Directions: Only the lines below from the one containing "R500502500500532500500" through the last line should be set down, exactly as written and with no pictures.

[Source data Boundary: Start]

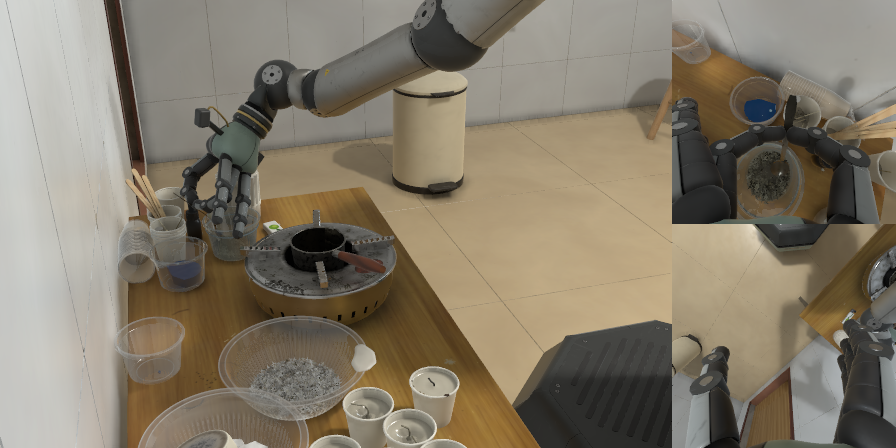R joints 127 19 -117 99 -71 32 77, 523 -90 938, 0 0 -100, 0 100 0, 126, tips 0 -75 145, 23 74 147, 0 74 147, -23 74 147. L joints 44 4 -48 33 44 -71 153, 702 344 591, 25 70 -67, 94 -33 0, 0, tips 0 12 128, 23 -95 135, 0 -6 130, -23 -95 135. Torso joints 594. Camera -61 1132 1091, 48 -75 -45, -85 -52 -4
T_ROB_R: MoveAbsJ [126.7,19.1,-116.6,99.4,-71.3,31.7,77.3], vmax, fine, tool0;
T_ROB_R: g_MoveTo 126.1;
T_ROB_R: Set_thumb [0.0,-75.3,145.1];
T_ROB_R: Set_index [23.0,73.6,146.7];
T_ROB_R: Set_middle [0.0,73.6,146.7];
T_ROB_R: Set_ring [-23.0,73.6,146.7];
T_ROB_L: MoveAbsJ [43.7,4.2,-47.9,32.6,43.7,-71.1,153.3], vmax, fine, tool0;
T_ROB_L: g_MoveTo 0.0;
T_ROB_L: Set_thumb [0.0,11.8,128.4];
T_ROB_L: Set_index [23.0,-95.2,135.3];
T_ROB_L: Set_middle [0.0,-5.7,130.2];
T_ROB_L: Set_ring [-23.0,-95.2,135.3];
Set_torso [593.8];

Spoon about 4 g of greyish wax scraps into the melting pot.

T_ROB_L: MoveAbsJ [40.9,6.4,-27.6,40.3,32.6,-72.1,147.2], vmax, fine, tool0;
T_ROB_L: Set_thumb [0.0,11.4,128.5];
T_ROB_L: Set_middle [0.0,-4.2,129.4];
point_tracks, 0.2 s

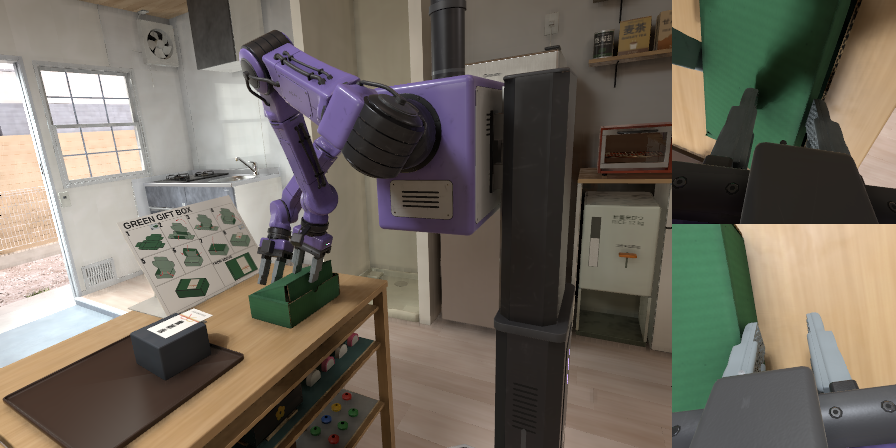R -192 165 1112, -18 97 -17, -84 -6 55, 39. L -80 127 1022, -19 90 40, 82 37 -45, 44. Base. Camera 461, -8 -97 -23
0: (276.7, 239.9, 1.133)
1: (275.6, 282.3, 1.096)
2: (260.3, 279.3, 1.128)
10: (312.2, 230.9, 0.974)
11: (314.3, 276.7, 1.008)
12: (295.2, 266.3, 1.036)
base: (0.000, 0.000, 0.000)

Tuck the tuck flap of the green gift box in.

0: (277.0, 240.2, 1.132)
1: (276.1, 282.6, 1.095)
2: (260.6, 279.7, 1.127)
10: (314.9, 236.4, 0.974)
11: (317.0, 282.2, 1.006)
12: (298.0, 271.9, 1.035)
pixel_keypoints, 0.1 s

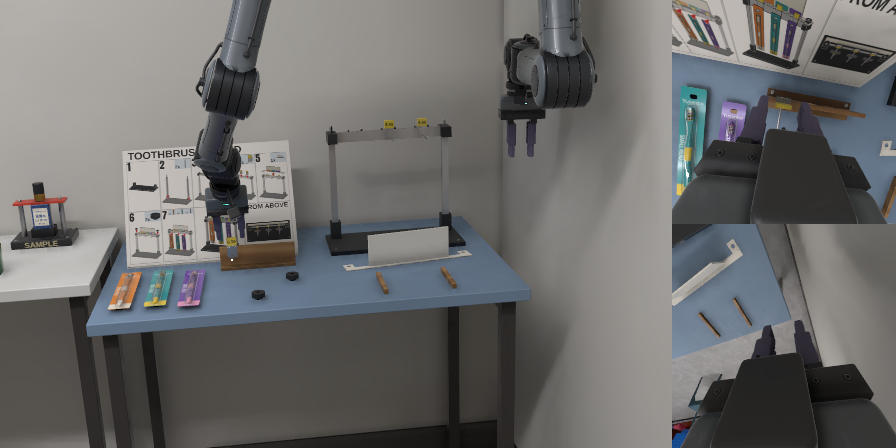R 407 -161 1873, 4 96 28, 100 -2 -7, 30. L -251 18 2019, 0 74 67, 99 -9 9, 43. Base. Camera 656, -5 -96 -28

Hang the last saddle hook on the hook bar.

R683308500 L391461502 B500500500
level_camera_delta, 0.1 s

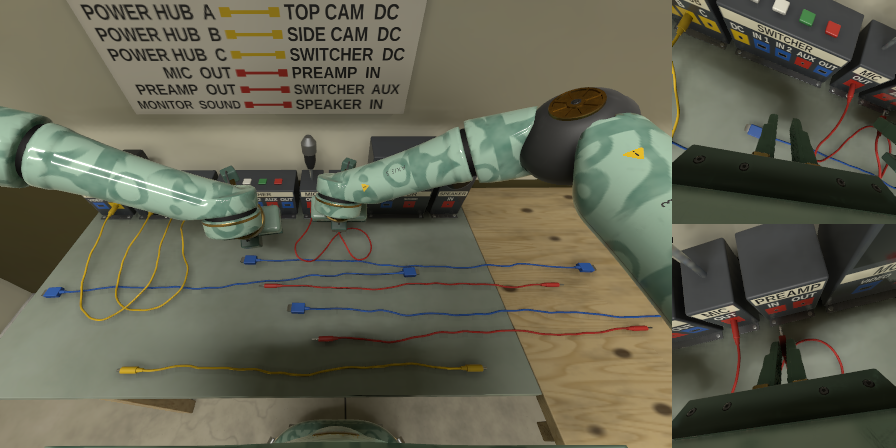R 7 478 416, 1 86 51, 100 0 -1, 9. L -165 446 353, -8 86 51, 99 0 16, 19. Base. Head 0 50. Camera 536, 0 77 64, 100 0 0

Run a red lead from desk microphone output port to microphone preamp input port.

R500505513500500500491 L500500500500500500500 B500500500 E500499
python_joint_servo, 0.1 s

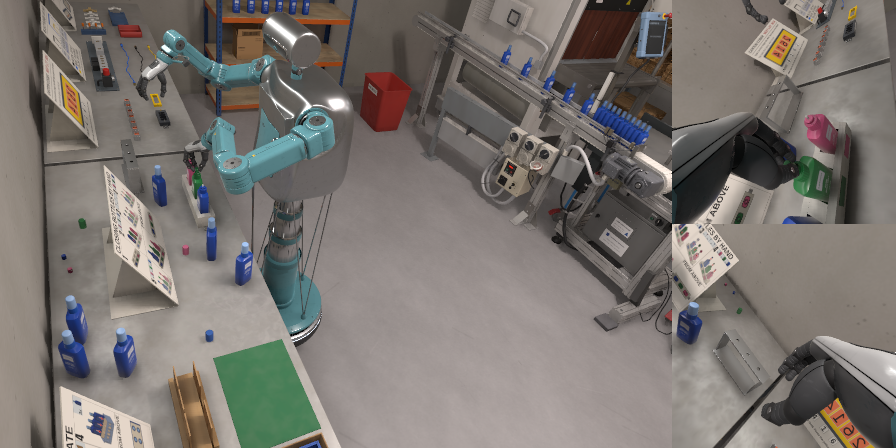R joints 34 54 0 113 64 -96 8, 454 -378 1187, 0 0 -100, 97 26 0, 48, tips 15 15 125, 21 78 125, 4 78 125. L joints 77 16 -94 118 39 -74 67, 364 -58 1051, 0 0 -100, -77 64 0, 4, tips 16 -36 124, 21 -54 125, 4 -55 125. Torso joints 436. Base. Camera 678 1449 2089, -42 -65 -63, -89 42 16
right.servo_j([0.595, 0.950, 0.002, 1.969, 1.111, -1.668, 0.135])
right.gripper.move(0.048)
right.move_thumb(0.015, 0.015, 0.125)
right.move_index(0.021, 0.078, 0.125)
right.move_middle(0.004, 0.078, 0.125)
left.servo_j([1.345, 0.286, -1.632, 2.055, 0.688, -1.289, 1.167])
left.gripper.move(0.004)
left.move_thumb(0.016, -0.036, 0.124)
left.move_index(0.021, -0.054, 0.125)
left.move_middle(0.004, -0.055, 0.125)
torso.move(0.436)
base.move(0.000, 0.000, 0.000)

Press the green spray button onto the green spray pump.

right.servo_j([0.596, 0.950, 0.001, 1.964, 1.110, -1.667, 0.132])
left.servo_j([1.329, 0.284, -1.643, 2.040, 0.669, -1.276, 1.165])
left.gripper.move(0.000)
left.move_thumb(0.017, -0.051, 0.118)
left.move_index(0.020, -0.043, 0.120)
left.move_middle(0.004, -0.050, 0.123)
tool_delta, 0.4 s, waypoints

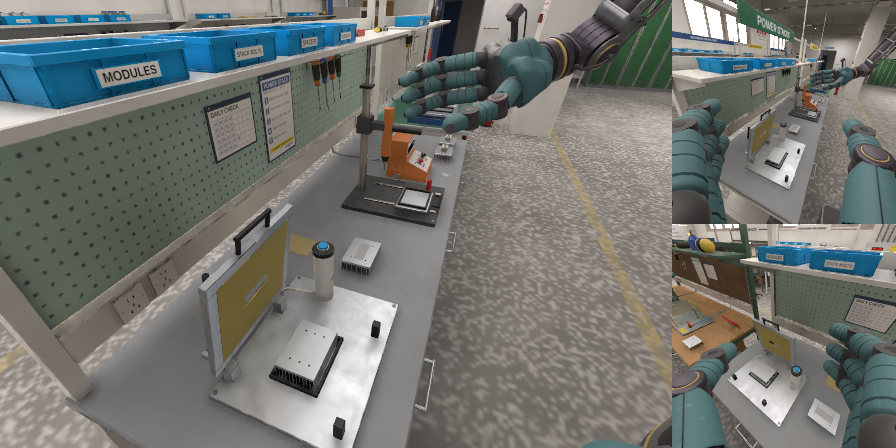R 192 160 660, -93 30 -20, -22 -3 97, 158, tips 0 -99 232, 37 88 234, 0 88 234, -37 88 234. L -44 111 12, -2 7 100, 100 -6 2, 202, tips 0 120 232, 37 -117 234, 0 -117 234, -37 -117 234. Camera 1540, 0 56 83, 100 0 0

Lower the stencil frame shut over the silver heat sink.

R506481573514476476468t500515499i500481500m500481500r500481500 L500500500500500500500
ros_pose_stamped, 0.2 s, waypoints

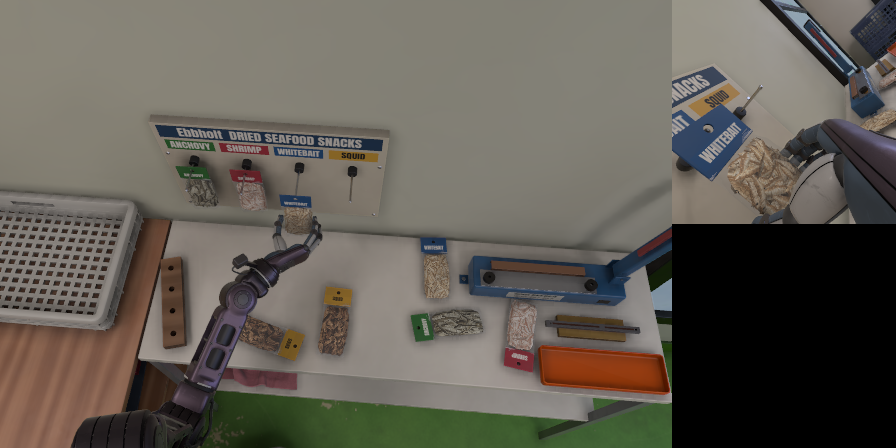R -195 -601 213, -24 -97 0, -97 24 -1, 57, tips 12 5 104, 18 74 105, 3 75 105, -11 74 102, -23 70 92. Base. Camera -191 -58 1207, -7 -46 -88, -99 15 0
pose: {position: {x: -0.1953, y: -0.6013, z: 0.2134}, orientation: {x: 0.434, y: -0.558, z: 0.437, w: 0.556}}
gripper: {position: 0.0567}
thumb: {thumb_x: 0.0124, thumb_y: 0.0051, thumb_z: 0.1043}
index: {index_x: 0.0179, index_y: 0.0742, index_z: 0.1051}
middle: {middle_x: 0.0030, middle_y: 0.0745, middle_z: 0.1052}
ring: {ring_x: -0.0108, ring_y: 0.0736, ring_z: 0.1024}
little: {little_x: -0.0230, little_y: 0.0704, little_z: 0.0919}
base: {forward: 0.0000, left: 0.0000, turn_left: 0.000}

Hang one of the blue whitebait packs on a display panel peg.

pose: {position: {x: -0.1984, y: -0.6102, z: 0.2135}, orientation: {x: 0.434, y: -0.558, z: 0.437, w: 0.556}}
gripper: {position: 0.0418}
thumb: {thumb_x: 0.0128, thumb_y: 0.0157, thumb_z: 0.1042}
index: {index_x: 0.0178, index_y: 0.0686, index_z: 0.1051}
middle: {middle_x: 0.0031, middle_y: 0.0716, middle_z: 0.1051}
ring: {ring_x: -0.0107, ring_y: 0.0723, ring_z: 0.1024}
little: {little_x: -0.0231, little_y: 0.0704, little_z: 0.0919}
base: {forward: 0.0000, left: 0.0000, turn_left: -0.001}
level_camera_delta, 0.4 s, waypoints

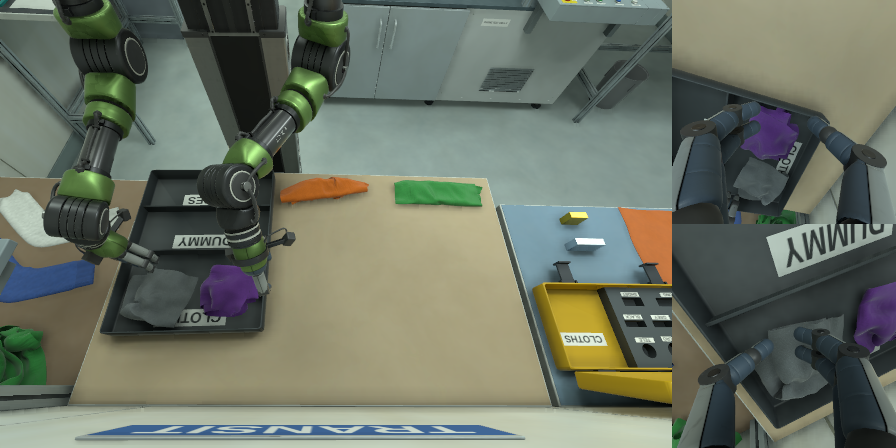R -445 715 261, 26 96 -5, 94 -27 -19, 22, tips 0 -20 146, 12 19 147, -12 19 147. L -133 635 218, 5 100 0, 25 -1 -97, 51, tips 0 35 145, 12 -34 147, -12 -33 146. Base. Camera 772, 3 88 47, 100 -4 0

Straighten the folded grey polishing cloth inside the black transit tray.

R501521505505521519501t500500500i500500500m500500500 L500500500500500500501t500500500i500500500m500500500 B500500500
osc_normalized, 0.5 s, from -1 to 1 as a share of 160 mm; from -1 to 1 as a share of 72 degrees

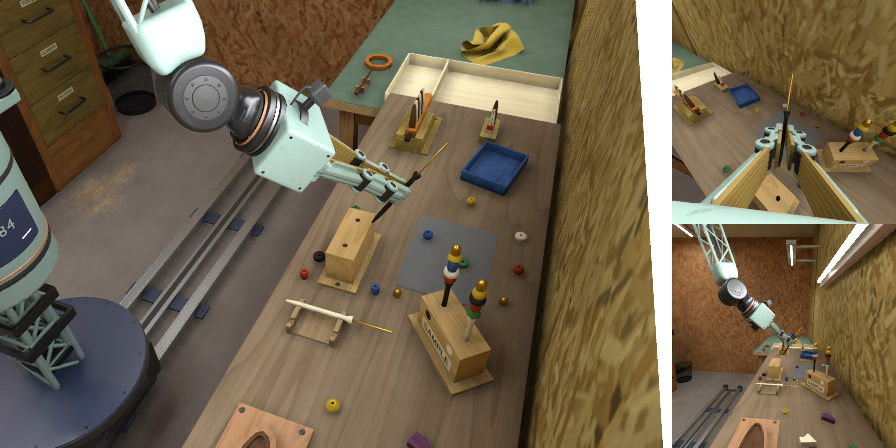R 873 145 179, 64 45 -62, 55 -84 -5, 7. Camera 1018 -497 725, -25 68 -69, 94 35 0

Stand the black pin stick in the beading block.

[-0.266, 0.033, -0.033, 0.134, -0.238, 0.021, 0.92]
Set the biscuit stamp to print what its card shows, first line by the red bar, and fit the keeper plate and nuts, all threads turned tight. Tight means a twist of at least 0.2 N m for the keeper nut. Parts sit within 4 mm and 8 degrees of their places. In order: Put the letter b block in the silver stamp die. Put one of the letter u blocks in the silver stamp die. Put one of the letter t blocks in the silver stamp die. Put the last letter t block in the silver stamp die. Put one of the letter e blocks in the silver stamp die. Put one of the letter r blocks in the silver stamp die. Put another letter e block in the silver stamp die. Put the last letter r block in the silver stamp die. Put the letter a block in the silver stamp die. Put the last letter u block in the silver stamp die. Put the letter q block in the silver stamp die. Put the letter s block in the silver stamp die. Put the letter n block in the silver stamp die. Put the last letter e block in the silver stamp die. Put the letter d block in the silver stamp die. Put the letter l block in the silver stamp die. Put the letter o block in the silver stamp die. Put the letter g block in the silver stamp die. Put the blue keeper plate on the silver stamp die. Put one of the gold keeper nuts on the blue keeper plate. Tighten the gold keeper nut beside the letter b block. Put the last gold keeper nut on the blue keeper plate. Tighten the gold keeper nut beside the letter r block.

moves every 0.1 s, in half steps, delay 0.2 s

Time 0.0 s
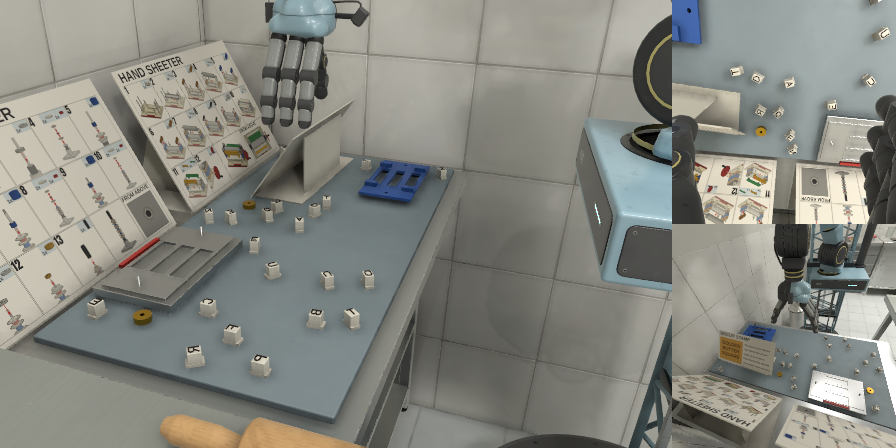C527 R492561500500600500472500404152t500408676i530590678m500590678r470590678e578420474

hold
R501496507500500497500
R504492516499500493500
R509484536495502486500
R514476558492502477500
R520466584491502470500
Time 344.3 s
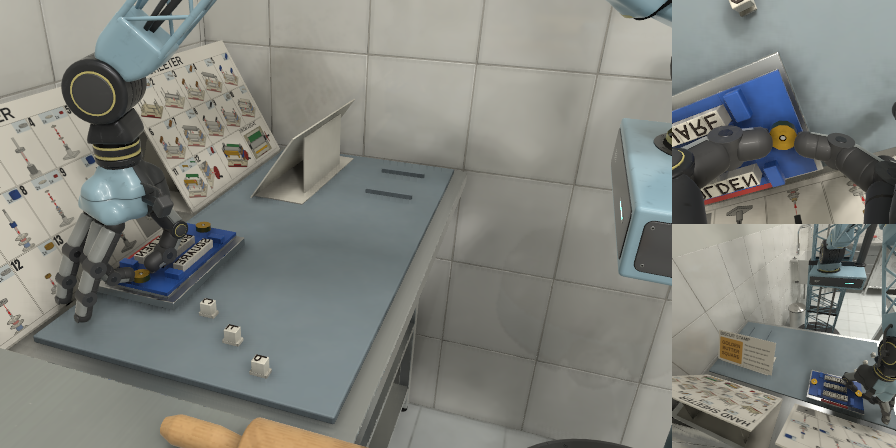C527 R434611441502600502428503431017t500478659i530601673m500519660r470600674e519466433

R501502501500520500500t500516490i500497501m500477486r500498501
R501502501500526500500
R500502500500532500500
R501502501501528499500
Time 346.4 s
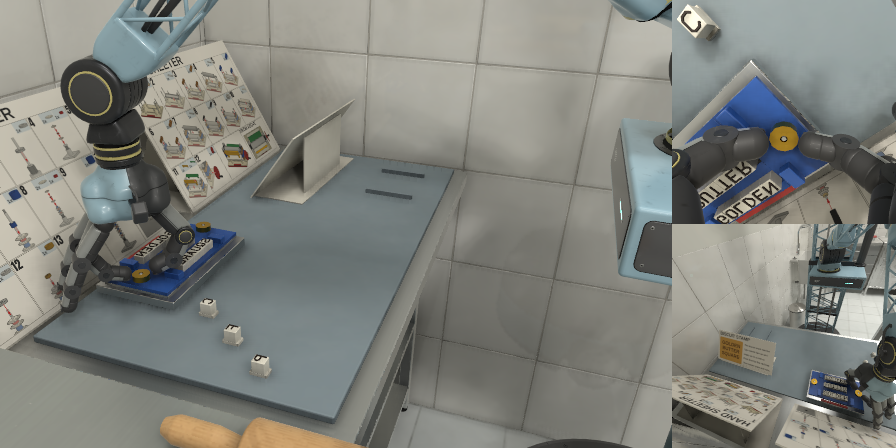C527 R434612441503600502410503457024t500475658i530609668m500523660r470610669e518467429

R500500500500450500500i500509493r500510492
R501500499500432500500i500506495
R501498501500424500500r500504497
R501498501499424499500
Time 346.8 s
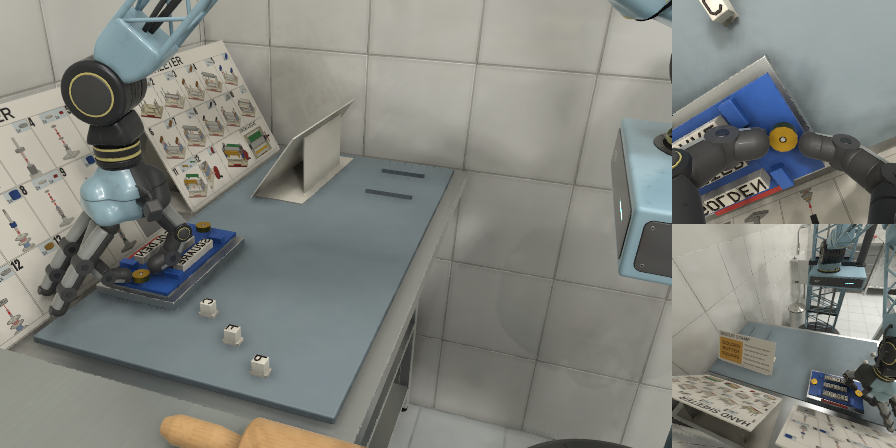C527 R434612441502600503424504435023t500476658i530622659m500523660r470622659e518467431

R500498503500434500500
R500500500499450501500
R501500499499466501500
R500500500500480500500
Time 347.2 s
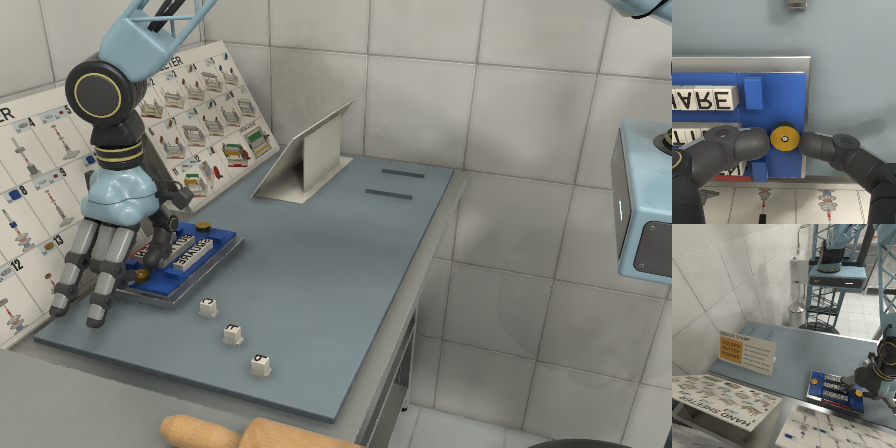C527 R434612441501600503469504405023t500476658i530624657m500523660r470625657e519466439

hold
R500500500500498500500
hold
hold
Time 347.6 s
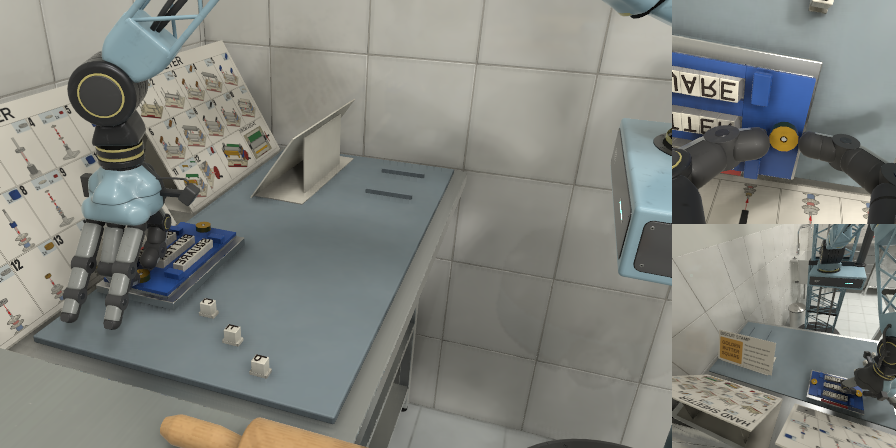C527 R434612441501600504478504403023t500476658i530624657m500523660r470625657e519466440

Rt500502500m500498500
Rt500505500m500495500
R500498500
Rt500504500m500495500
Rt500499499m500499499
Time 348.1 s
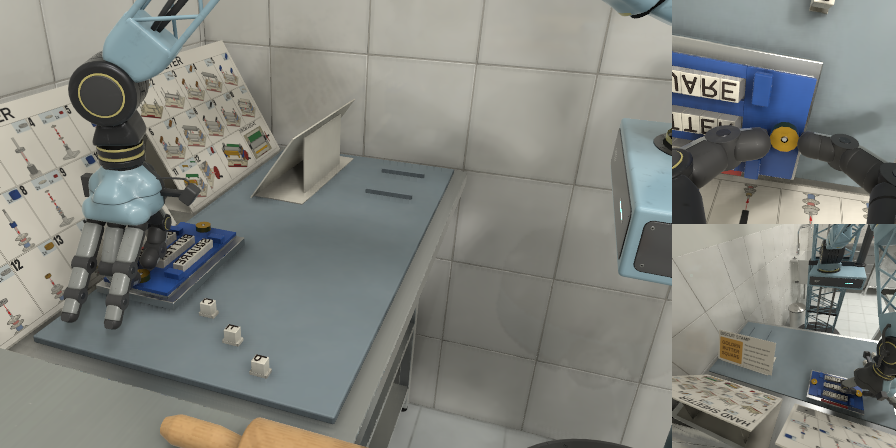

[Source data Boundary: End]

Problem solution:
R500502500500532500500
R501502501501528499500
Time 346.4 s
C527 R434612441503600502410503457024t500475658i530609668m500523660r470610669e518467429

R500500500500450500500i500509493r500510492
R501500499500432500500i500506495
R501498501500424500500r500504497
R501498501499424499500
Time 346.8 s
C527 R434612441502600503424504435023t500476658i530622659m500523660r470622659e518467431

R500498503500434500500
R500500500499450501500
R501500499499466501500
R500500500500480500500
Time 347.2 s
C527 R434612441501600503469504405023t500476658i530624657m500523660r470625657e519466439

hold
R500500500500498500500
hold
hold
Time 347.6 s
C527 R434612441501600504478504403023t500476658i530624657m500523660r470625657e519466440

Rt500502500m500498500
Rt500505500m500495500
R500498500
Rt500504500m500495500
Rt500499499m500499499
Time 348.1 s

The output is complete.